Outre le fait que les neurones en prennent un sacré coup de manière normale, j’ai perdu le fil de toutes mes pensées. Il m’était impossible de réfléchir. Heureusement que je n’avais rien à réfléchir. Mon quotidien est passé en mode automatique avec pour seul objectif : prendre soin du bébé. Je me nourrissais très peu, j’ai perdu énormément de poids. Ça aussi c’est considéré comme normal : la préoccupation maternelle primaire. A ce stade, c’est de l’ordre du baby-blues.

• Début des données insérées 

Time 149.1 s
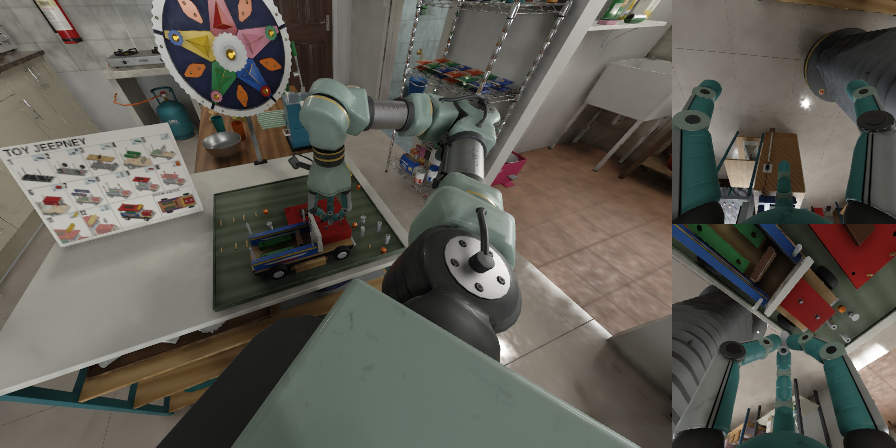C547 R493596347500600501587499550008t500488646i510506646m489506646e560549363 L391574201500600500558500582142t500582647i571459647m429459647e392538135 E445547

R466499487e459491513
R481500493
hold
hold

La nuance qui différencie le baby-blues de la dépression post-natale c’est son installation, donc sa durée et l’absence de bonheur, selon mon expérience. Un quotidien dans la solitude, répétitif, sans projets d’avenir, avec la peur de l’avenir…Tout le reste est aussi considéré comme habituel : l’épuisement, le manque cruel de sommeil, les pleurs du nourrisson et de la mère…question d’hormones. Je me souviens aussi de la lenteur de la vie, de mes réactions, voire l’absence de réactions, comme si j’étais éteinte et au ralenti. Je me rappelle avoir beaucoup regardé la télévision, comme pour anesthésier tout ça, au détriment de la relation avec mon enfant. Je restais prostrée chez moi, dans le silence, avec ce bébé dont j’avais fini de m’occuper : soins, couche propre, tétées terminées. Que faire d’autre ? Je sortais peu, mon fils hurlait à plein poumons dans sa poussette. Sortir était devenu un cauchemar. Les nuits aussi. La peur de ses pleurs m’a hantée longtemps.

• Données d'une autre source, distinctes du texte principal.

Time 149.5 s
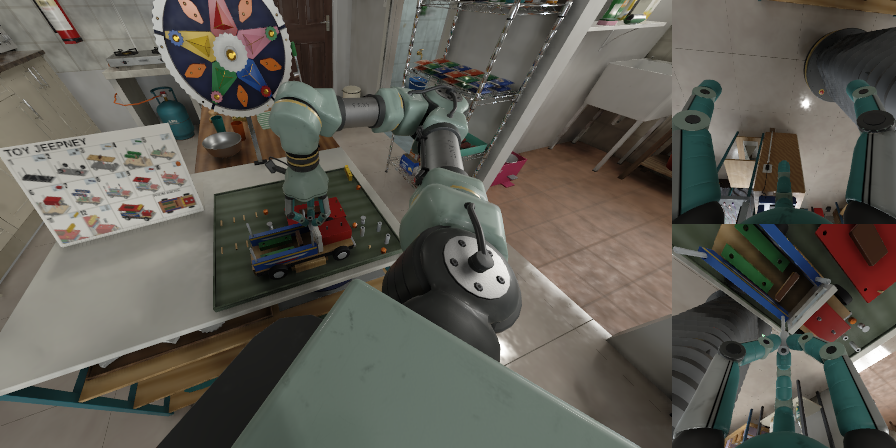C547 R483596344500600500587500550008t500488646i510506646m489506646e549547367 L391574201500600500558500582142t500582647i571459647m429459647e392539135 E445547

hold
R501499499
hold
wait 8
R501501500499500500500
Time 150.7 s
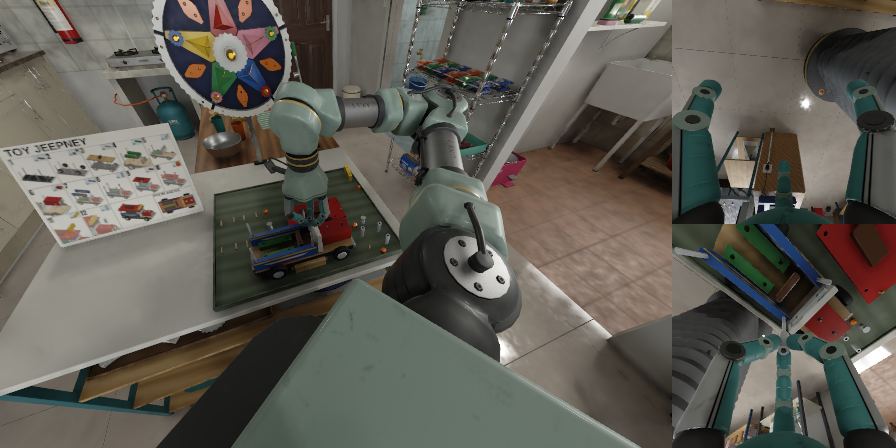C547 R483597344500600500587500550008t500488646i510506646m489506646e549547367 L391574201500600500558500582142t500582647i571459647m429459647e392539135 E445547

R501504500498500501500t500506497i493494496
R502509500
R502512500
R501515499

Plusieurs mois se sont écoulés. Remontée à la surface, ma tête est sortie de l’eau. J’ai opté pour un filet de portage, les balades se sont apaisées. Un suivi ostéopathique s’est mis en place grâce à un ami, pour les douleurs de mon fils, les pleurs se sont estompés. Un mode d’accueil a été tenté en collectivité, échec cuisant. Une merveilleuse assistante maternelle a pris le relais. La mission locale m’a accompagnée dans une recherche d’emploi. Un semblant de vie a repris son cours.

Je pense en être complètement sortie quand j’ai trouvé du travail, soit deux années après l’accouchement.